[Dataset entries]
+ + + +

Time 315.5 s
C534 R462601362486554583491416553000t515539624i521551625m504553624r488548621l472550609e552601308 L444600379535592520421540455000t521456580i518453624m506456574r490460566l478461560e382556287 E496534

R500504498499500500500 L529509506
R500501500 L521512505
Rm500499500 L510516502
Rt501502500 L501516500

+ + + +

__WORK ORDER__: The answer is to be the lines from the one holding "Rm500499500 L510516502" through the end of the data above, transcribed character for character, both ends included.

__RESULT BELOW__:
Rm500499500 L510516502
Rt501502500 L501516500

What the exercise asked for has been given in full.